One limitation that must be overcome is that coatings contain
trapped air that can impede loading with drug loading solvents.
This limitation can be overcome using specialized vacuum and/or
pressure loading techniques during, following, and preceding
introduction of the solvent containing the therapeutic agent. One
may also replace the gas within the coating prior to the loading
process with one that has high solubility in the loading solvent
thus facilitating gas removal by diffusion processes and/or use
solvents that have high solubility with air. For example, one may
use nitrogen or C0.sub.2 gas that have higher solubilities than air
in many hydrophobic and hydrophic solvents compatible with loading
therapeutic agents.
[0085] Solvents used in the loading process must also have
appropriate viscosities and wetting properties to allow their
penetration deep into the nanoporous coating, but also appropriate
vapor pressures to enable effective elimination of solvents after
loading to ensure biocompatibility, drug stability, rewetting with
body fluids, and/or appropriate elution of the therapeutic agent.

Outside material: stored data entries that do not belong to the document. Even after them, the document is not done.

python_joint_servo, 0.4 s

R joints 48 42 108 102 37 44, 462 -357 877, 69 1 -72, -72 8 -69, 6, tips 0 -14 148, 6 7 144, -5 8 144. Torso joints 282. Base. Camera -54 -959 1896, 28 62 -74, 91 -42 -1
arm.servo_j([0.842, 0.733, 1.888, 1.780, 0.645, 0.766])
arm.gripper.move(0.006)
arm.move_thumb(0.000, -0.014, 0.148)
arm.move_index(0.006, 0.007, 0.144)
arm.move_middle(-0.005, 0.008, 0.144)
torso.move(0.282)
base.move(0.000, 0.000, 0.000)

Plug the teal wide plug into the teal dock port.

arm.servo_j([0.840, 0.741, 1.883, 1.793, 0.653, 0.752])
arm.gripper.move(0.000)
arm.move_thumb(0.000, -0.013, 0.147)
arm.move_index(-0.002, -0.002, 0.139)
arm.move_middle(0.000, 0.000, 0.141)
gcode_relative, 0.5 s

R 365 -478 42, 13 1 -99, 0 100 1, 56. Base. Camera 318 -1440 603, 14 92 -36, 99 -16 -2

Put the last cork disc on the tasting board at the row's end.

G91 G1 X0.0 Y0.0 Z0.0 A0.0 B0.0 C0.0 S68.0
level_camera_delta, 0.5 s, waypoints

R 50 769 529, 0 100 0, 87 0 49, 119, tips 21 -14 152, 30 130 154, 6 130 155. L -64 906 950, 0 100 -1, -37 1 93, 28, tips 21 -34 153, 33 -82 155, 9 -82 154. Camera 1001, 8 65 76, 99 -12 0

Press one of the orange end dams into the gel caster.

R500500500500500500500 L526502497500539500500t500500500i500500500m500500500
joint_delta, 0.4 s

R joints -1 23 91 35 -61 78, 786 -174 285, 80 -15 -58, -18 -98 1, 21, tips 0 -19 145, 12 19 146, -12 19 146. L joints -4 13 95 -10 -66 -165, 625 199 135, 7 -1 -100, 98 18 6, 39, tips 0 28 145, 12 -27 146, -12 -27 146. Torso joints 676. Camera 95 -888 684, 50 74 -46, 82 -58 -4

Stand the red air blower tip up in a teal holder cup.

Several unique methods have been identified that overcome these
limitations.
[0086] One method is to simply dip the coated biomedical device
into the solvent containing the therapeutic agent but using
solvents with appropriate solubility properties, vapor pressures,
viscosity, and wetting properties to achieve appropriate loading of
the coating. One embodiment would be to use ethanol for loading
rapamycin or rapamycin analog. Another embodiment is to use graded
concentrations of ethanol, other solvents, or co-solvents that have
different solubility properties for the therapeutic agent to
provide a wide range of concentrations for loading. Following
loading, the biomedical device can then be subjected to controlled
washes or other specialized processing steps (see below) and
subsequently air dried or dried under controlled vacuum for storage
prior to subsequent manufacturing processes including
sterilization, and packaging. This method is most applicable to
thin coatings (e.g. <1 micron) but may also be used for
depositing therapeutic agents selectively on and within the upper
layers of thicker coatings (>1 micron).
[0087] Another method that may be desirable for loading thicker
coatings includes performing loadings under controlled vacuum
(subatmospheric) pressures. This includes use of both constant
vacuum and with stepped or ramped changes. In some embodiments of
vacuum loading, it is beneficial to optimize vacuum pressures
relative to solvent vapor pressures. For example, one can load
rapamycin in ethanol, acetone, methanol, benzyl alcohol, DMSO or
other solvent with high rapamycin solubility under vacuum pressures
that just exceed the vapor pressure of the solvent in question.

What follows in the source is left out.